Running the CyberArk POC through the MITRE ATT&CK® framework mapping reveals tactics and techniques commonly associated with identity-based attacks. The CrowdStrike Falcon® platform provides defenders with actionable information on a given technique so that they can immediately take mitigation actions by identifying and blocking the use of stolen credentials and enforcing MFA. By successfully identifying and blocking these chokepoint techniques, defenders can disrupt the adversary and shut down the identity-based attack.

TacticDescription
ExecutionNative API: T1539
Credential AccessSteal Web Session Cookie: T1111 Multi-Factor Authentication Interception: T1106

CrowdStrike Platform Protects from Modern Identity-Based Attacks

Many breaches are now identity-driven. Credential theft, credential hopping, stealing browser cookies for bypassing MFA or credential theft using various tools are just some of the tactics and techniques used in modern identity-based attacks.
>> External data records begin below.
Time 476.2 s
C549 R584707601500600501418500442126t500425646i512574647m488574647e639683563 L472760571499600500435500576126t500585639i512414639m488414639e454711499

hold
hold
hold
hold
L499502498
With recent examples of identity-based attacks involving sophisticated adversaries stealing Chrome browser cookies from a user that had already passed an MFA challenge, organizations need a unified approach to security that also enforces Zero Trust.

CrowdStrike’s identity protection capabilities recently shut down MITRE ATT&CK adversaries during the latest adversary emulation, stopping the test before it could even start. Coupled with the Falcon sensor’s comprehensive IOAs and machine learning capabilities, as well as Falcon’s unified cloud-native automated orchestration and threat intelligence, the Falcon platform can equip defenders with the right data at the right time to stop breaches.